This photo montage shows the Cuban nectar feeding bat Monophyllus beside the vine that scientists discovers attracts bats by producing an "echo beacon" with a special leaf. That sonar-reflecting leaf stands upright above the ring of flowers. The cup-like structures that hold the nectar hang below.
Credit: Courtesy of Ralph Mangelsdorff and Ralph Simon
Just as some flowers use bright colors to attract insect pollinators, other plants may use sound to lure in nectar-eating bats.
One rain-forest vine has a dish-shaped leaf located above a cluster of flowers that appears to help bats find them (and the plant's tasty nectar) by reflecting back the calls the flying mammals send out, new research indicates. [Video of the Discovery]
While there is other evidence that plants use bats' sonar systems to attract them, this is the first time scientists have shown that a plant can produce an "echo beacon" that cuts through sonic clutter of reflected echoes, and that this signal can cut a bat's search time for food in half, according to the researchers, led by Ralph Simon, a research fellow at the University of Ulm in Germany.

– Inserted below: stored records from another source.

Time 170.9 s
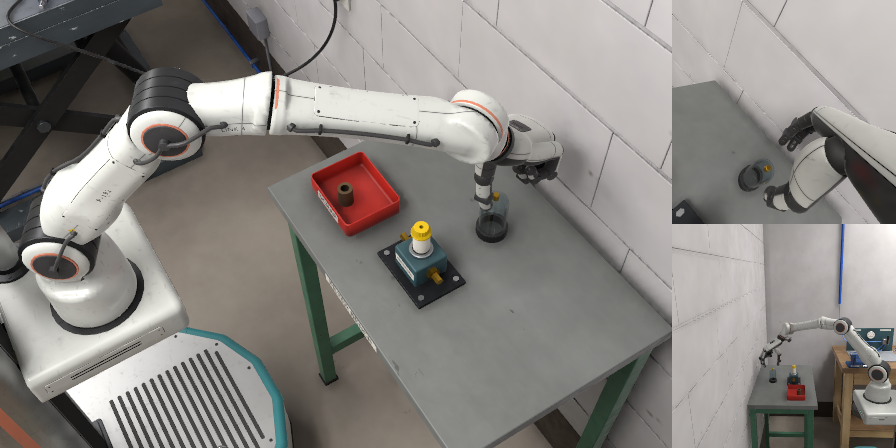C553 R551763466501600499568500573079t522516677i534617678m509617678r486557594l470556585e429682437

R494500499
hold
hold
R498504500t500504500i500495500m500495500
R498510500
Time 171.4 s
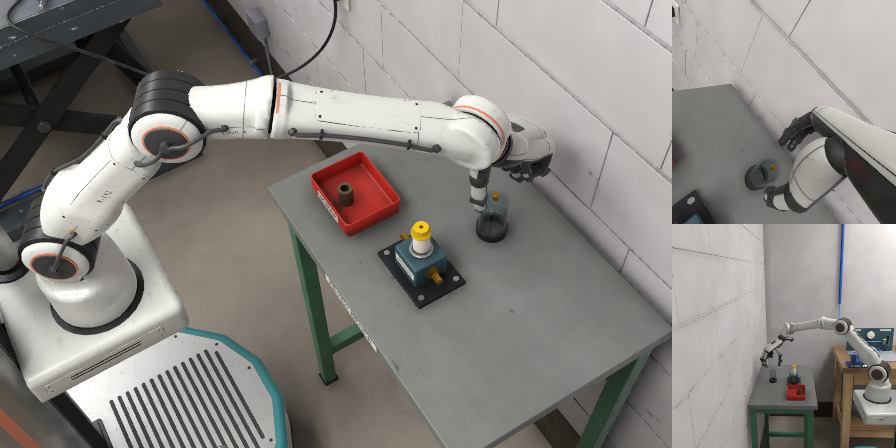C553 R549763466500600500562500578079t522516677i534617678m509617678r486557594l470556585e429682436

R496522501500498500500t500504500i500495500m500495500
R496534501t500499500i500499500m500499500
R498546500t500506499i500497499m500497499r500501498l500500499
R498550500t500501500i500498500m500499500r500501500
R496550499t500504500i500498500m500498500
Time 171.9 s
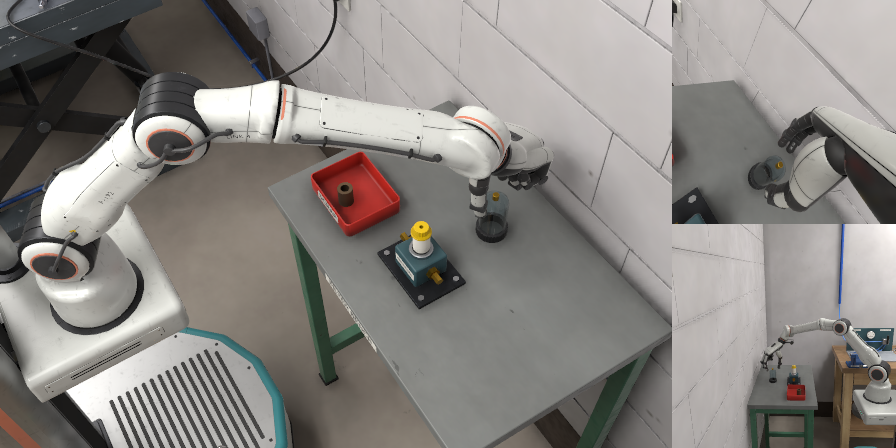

The vine, Marcgravia evenia, climbs trees in the rain forests of southeastern Cuba. Its flowers are suspended in a ring, above cuplike structures that hold sugary nectar intended to lure batty pollinators, whose necks and shoulders are powdered with pollen as they drink the nectar. The bats then carry the pollen between vines, fertilizing other flowers with it and helping the vine reproduce. [Image of "screaming" vines]
Like a satellite dish, the reflector leaf is concave, and stands in an upright position above the ring of flowers.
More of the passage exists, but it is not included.